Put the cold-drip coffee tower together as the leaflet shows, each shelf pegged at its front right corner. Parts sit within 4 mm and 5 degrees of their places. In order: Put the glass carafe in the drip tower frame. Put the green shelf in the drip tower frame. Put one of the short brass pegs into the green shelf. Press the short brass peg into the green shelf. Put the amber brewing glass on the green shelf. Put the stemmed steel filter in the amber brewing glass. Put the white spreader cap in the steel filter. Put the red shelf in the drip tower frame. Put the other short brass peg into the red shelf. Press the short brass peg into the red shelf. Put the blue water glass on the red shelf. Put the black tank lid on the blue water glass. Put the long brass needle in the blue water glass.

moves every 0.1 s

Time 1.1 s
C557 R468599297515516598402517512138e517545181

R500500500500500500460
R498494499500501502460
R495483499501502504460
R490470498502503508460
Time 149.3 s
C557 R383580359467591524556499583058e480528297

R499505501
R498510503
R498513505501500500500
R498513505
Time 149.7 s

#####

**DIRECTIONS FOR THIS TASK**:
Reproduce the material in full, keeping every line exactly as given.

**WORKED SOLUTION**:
Put the cold-drip coffee tower together as the leaflet shows, each shelf pegged at its front right corner. Parts sit within 4 mm and 5 degrees of their places. In order: Put the glass carafe in the drip tower frame. Put the green shelf in the drip tower frame. Put one of the short brass pegs into the green shelf. Press the short brass peg into the green shelf. Put the amber brewing glass on the green shelf. Put the stemmed steel filter in the amber brewing glass. Put the white spreader cap in the steel filter. Put the red shelf in the drip tower frame. Put the other short brass peg into the red shelf. Press the short brass peg into the red shelf. Put the blue water glass on the red shelf. Put the black tank lid on the blue water glass. Put the long brass needle in the blue water glass.

moves every 0.1 s

Time 1.1 s
C557 R468599297515516598402517512138e517545181

R500500500500500500460
R498494499500501502460
R495483499501502504460
R490470498502503508460
Time 149.3 s
C557 R383580359467591524556499583058e480528297

R499505501
R498510503
R498513505501500500500
R498513505
Time 149.7 s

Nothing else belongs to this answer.